Perhaps it’s a bit dramatic to say of the latter because this was only his second game out, but Cam Thomas and D’Angelo Russell, you were dearly missed this evening.
Expect the Unexpected
Only three other teams in the East had more wins than the Brooklyn Nets in the month of February coming into tonight. I know it’s the shortest month of the year and it’s not even over yet — but even with that said — that’s something you probably didn’t expect to read about the team this year. I sure as hell know I never expected to write it.
So a surging team should beat the worst one the league, right? The snappy thing to say here would be “WRONG,” but that’d be inaccurate too. Yes, the Nets should have beaten Washington tonight. But…what should happen never does with these guys.

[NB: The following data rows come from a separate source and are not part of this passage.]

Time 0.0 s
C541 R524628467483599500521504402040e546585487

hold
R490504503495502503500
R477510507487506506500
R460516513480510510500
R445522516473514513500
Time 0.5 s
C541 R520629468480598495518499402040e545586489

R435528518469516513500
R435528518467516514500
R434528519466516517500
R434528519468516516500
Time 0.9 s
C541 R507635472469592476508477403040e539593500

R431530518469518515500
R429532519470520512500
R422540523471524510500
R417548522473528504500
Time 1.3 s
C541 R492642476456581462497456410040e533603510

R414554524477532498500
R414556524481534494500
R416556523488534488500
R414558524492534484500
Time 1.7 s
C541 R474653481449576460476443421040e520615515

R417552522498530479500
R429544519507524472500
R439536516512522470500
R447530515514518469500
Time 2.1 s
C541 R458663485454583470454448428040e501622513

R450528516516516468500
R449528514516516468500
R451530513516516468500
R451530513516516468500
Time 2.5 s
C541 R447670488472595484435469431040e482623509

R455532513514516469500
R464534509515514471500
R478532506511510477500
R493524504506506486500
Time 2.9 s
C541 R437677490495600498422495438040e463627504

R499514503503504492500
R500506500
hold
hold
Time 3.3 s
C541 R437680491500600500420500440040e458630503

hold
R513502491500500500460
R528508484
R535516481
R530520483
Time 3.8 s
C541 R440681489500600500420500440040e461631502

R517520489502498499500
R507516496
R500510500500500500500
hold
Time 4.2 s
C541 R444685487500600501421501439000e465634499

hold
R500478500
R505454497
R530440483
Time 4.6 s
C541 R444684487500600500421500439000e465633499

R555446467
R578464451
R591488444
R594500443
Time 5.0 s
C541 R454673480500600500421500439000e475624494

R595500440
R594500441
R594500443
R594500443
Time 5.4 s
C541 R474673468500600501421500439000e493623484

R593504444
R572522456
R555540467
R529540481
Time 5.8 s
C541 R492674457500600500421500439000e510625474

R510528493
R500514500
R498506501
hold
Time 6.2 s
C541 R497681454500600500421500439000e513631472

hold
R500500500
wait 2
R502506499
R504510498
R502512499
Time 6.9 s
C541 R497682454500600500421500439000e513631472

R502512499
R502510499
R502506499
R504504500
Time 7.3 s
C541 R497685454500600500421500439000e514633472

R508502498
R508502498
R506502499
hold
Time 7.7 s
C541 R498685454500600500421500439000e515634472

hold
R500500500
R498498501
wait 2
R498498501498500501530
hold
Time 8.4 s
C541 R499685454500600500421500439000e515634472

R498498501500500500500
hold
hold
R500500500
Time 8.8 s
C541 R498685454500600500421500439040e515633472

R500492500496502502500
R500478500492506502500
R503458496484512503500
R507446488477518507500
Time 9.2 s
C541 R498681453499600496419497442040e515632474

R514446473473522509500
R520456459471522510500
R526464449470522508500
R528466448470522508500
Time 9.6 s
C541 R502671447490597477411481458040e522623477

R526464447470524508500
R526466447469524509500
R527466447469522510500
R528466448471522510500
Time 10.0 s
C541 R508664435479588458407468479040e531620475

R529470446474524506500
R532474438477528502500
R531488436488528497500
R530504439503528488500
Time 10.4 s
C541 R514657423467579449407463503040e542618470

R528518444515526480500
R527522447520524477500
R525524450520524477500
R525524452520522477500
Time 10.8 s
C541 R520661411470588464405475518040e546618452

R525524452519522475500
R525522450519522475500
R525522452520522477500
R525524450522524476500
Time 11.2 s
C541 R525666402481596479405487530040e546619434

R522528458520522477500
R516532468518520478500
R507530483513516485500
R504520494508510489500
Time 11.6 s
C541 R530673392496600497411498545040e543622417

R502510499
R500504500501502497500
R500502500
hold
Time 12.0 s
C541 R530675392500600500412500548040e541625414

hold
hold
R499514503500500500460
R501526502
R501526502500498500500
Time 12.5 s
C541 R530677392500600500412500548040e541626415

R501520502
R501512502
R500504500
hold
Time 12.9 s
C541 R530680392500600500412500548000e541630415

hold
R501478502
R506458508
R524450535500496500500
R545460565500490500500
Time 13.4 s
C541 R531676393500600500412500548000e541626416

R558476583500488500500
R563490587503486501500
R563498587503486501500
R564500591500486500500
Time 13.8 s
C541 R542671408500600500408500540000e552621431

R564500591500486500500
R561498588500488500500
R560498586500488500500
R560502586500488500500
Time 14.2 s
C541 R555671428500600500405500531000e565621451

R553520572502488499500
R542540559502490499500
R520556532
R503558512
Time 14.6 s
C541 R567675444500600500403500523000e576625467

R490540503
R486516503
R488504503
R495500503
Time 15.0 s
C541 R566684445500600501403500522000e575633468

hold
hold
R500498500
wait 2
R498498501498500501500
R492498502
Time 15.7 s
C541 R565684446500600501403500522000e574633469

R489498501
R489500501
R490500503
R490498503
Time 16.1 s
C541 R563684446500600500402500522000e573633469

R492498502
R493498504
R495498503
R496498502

By all accounts preseason, the Nets should have around 10 wins right now — not 20+. They should be getting blown out by most of their opponents — not making them sweat into the game’s dwindling minutes. They should be thinking solely about the draft right now — not sneaking through Play-In’s back door.
You see, we’re getting to a point now where this backwardness feels like a theme for the season. There’s no wiggle room on it either, no matter if that means things land in a negative or positive sense for the team.
So, you think 56 games is enough time to think you have a basketball team figured out? WRONG. There you go.